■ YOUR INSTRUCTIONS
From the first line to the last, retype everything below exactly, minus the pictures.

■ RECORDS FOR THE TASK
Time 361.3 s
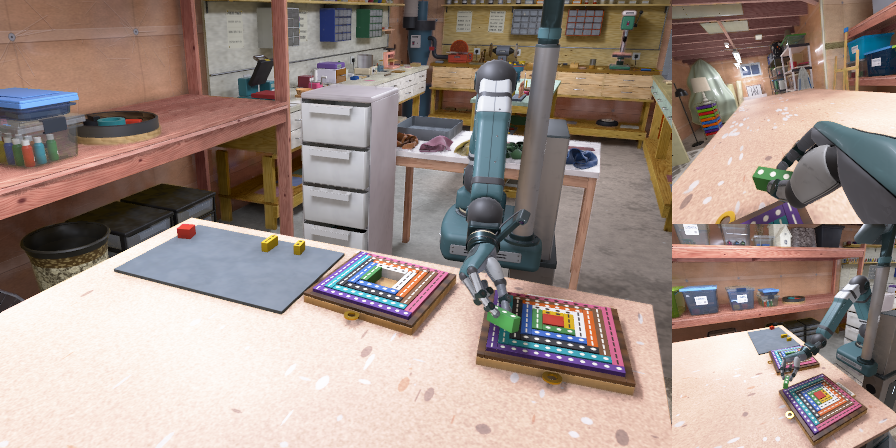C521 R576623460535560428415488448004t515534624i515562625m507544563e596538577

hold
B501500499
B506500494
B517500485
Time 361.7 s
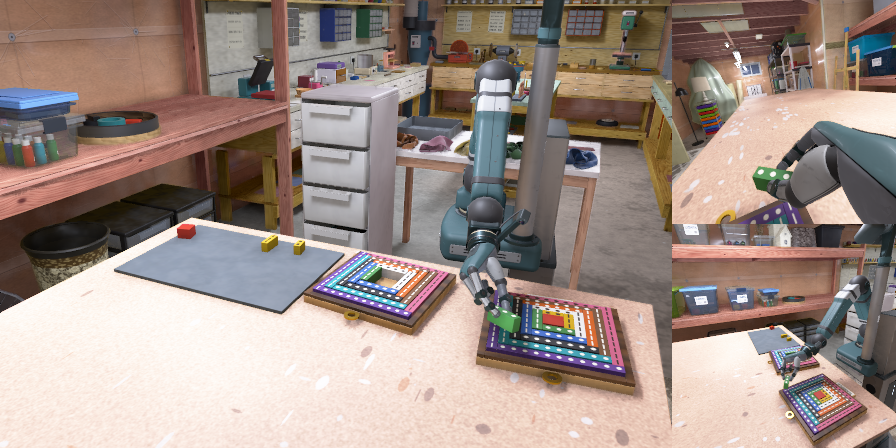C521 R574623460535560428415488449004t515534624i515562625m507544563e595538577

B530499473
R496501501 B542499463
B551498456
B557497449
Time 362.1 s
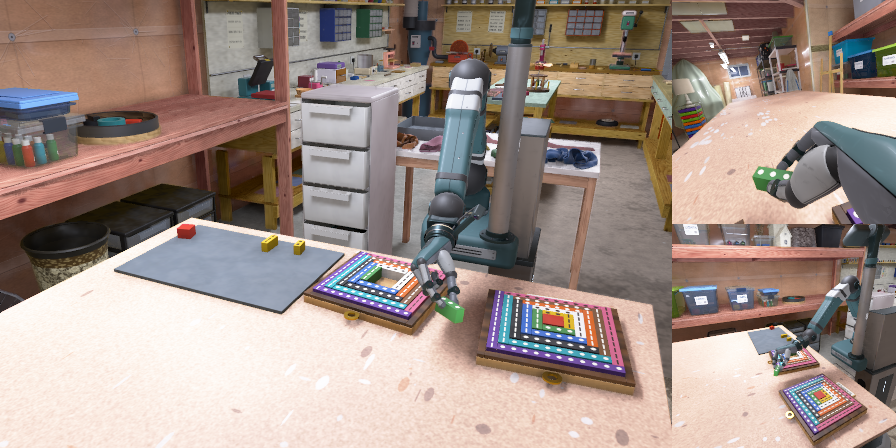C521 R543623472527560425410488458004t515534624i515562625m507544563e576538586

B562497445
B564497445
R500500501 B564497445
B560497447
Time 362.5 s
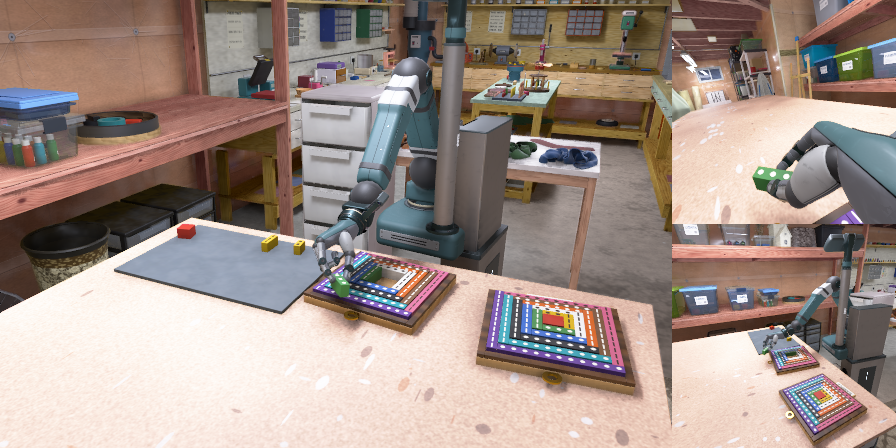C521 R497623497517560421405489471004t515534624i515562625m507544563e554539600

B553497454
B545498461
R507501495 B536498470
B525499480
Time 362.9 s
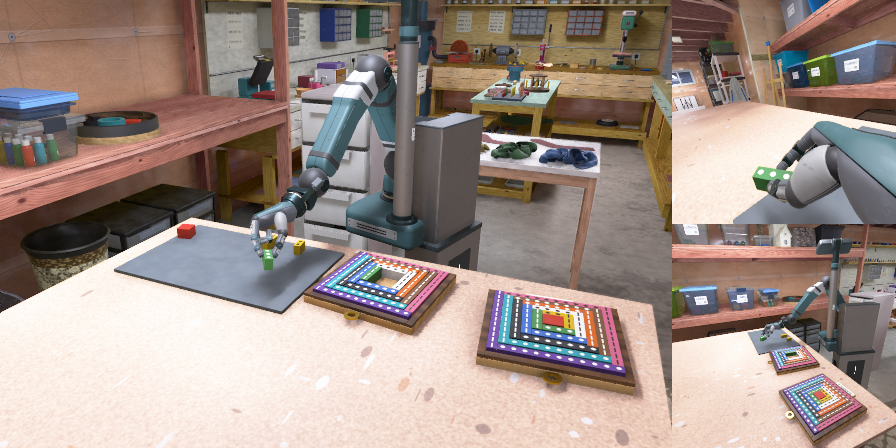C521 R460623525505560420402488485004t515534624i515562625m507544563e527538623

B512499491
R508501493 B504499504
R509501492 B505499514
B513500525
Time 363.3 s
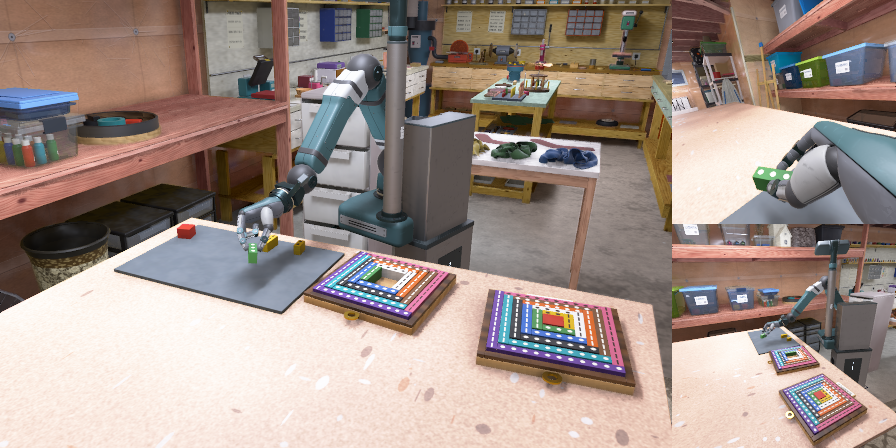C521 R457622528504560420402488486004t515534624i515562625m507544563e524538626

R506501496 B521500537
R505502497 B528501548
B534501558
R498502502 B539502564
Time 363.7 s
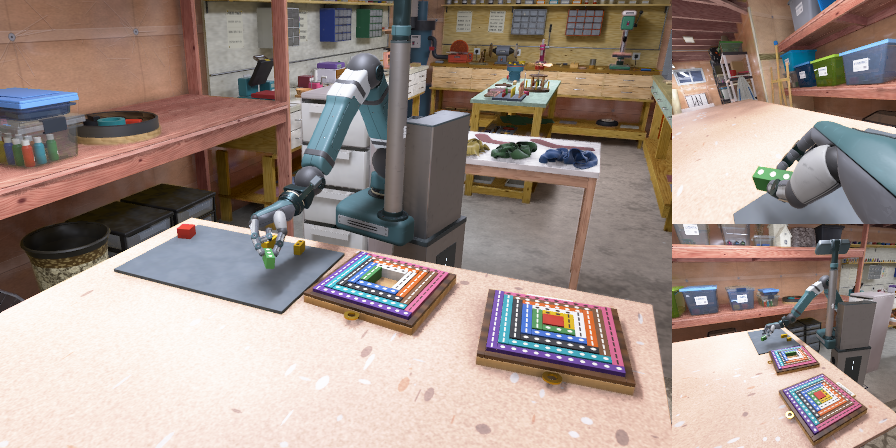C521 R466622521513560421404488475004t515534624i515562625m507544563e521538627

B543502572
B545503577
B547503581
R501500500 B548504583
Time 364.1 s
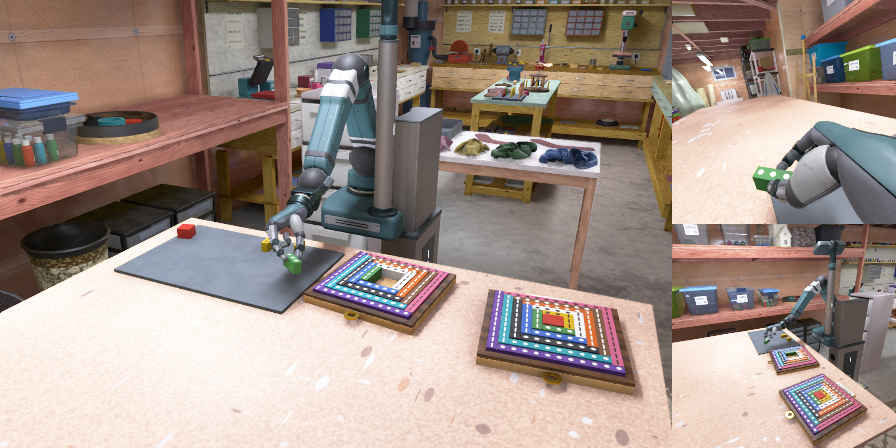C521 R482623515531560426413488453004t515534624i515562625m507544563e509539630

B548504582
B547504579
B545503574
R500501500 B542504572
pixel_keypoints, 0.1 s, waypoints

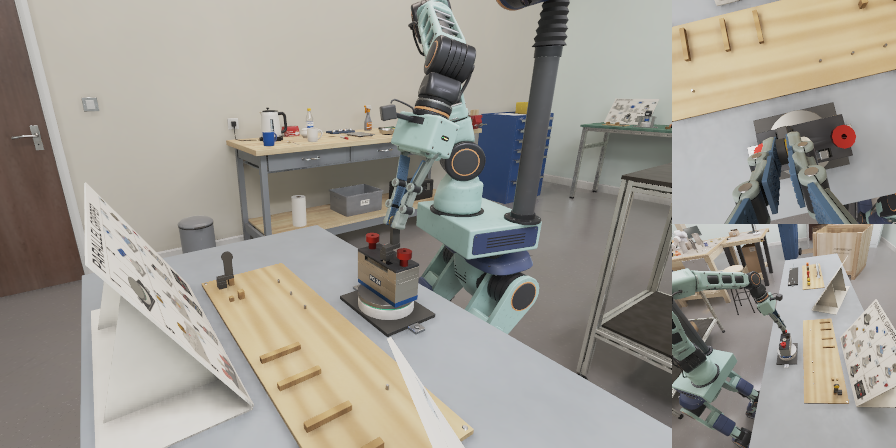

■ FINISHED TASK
Time 361.3 s
C521 R576623460535560428415488448004t515534624i515562625m507544563e596538577

hold
B501500499
B506500494
B517500485
Time 361.7 s
C521 R574623460535560428415488449004t515534624i515562625m507544563e595538577

B530499473
R496501501 B542499463
B551498456
B557497449
Time 362.1 s
C521 R543623472527560425410488458004t515534624i515562625m507544563e576538586

B562497445
B564497445
R500500501 B564497445
B560497447
Time 362.5 s
C521 R497623497517560421405489471004t515534624i515562625m507544563e554539600

B553497454
B545498461
R507501495 B536498470
B525499480
Time 362.9 s
C521 R460623525505560420402488485004t515534624i515562625m507544563e527538623

B512499491
R508501493 B504499504
R509501492 B505499514
B513500525
Time 363.3 s
C521 R457622528504560420402488486004t515534624i515562625m507544563e524538626

R506501496 B521500537
R505502497 B528501548
B534501558
R498502502 B539502564
Time 363.7 s
C521 R466622521513560421404488475004t515534624i515562625m507544563e521538627

B543502572
B545503577
B547503581
R501500500 B548504583
Time 364.1 s
C521 R482623515531560426413488453004t515534624i515562625m507544563e509539630

B548504582
B547504579
B545503574
R500501500 B542504572
pixel_keypoints, 0.1 s, waypoints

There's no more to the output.